Под вечер возникло пыльное облако на дороге от киевских гор; заметив его, вмиг обрел бодрость приворотник, лихо выскочила стража, бабы забегали — едет! Едет Владимир Святославович к жене! Быстро прибрали в праздничное детей, сама Рогнеда оделась в приготовленный для этого дня наряд. В нем, как ей думалось, она и смерть свою встретит наутро. Никогда она так не привечала князя, как в эту встречу; вышла за ворота, поклонилась, низко поклонилась, касаясь рукой земли — спасибо, матушка сыра-земля, что привела князя к смертному одру!
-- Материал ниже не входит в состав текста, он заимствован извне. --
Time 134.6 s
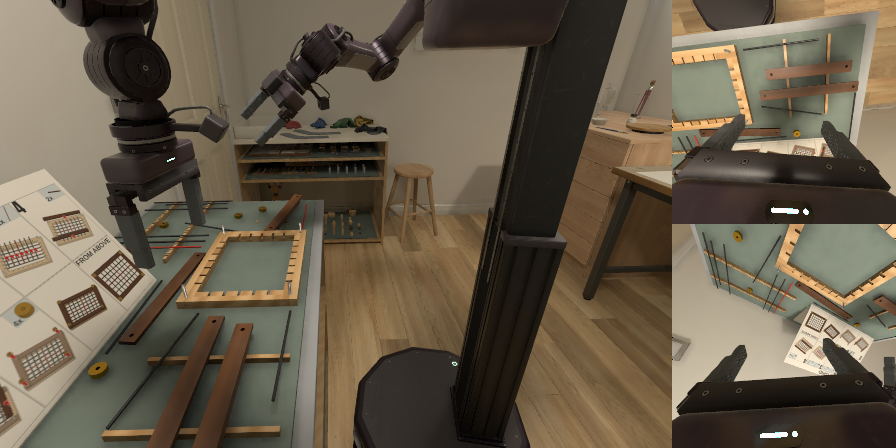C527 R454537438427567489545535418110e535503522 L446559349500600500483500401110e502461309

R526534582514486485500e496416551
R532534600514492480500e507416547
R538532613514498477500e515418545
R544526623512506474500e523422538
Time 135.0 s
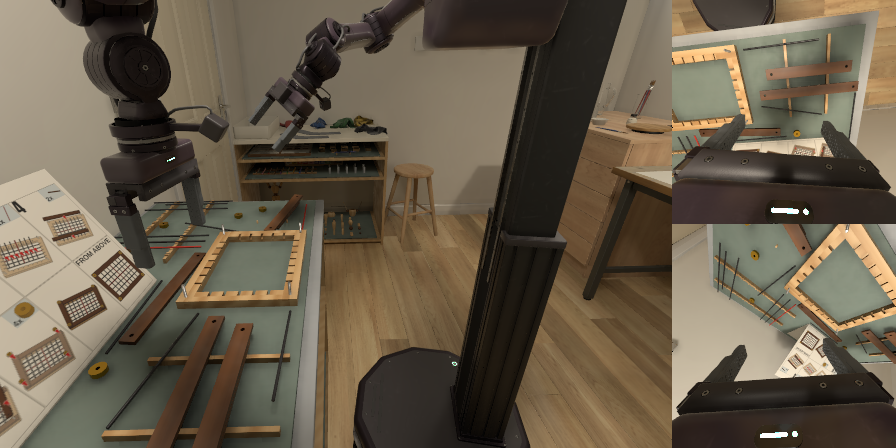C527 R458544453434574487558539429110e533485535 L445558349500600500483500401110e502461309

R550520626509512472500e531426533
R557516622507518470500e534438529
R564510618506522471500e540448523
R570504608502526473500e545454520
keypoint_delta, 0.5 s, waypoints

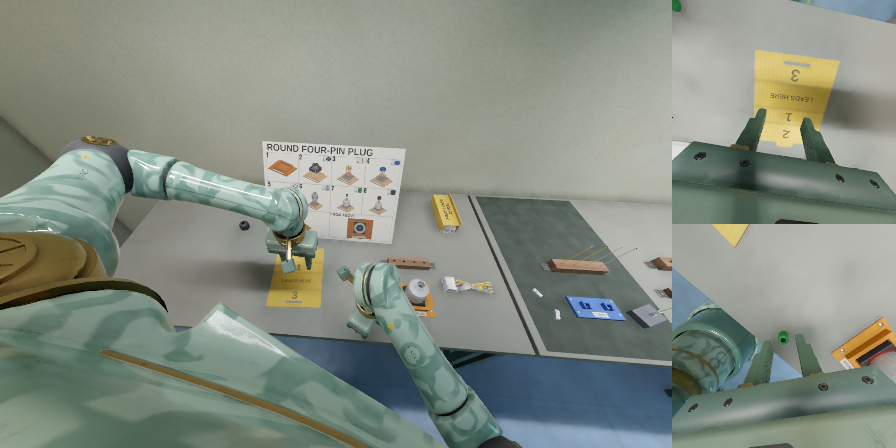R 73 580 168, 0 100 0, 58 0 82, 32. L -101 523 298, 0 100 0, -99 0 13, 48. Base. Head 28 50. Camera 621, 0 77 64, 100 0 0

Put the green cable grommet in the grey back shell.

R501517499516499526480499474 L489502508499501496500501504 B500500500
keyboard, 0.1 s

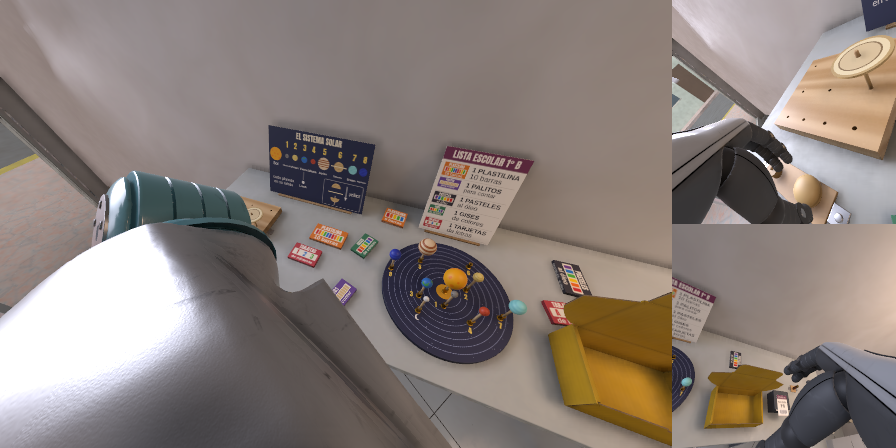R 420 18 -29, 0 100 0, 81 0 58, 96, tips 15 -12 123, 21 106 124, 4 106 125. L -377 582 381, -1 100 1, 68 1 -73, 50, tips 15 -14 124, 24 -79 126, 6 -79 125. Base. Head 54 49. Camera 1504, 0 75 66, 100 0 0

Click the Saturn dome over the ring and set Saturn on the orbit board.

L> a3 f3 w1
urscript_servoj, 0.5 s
Владимир ловко спрыгнул с коня, приблизился к ней неспешной походкой, несколько удивленный таким почетом, и вдруг весело рассмеялся — ох, хорош Владимир, красивая в нем сила; даже жалость коротко кольнула Рогнеду, что не выпало им слюбиться, — он рассмеялся, обнял ее и поцеловал. Но холодны оказались его губы, жалость упорхнула от этого холода, и свидание пошло привычным порядком. Он поиграл с детьми, потом сели за стол, Рогнеда налила и поднесла мужу чару, он отпил и вернул ей отпить за встречу после разлуки. Поначалу ему и говорить было как-то тяжело, совсем не в охоту — наговорился на пирах, скучно, казалось, повторять все для жены, но после нескольких чаш князь зажегся и начал рассказывать про поход, осаду и взятие Корсуни, про далекие выгоды победы: заволнуется Василий, задумаются его советники, получим уступки, упрочится южная граница, утихнут печенеги… Рогнеда слушала, соглашалась; князь рассуждал толково, так все и случится, как он говорит, в державных делах он стал мудр; но и он не все знает — не знает он, что далеких выгод ему не увидать, равно и близких; едва ли увидит он и утреннюю зарю. Вот день угасает, солнце закатывается, и вместе с ним закатывается жизнь князя и ее жизнь… Эта неминуемость, неотвратимость его смерти, ее гибели, неизбежные несчастья и страдания детей, обреченных на сиротство, печалили ее; ей хотелось, чтобы он почувствовал необычность этого вечера, вгляделся в ее глаза, увидел ее боль, суровость, тоску, прозрел свои грехи, неотмытую кровь и повинился, сказал хотя бы малое слово заботы и утешения, тихое слово жалости. И она простит, у нее рука не поднимется, если она увидит в нем жалость и сожаление.
Рогнеда ждала этих спасительных слов, мысленно она просила его: «Опомнись, князь! Не губи себя и меня! Сжалься!»; одного доброго слова, одного чуткого вздоха оказалось бы достаточно, чтобы сломить ее решимость. Но он, увлеченный удачею своих дел, говорил о византийцах, болгарах, печенегах, императоре, о новом походе на вятичей и голядь, и ничто другое не трогало его душу…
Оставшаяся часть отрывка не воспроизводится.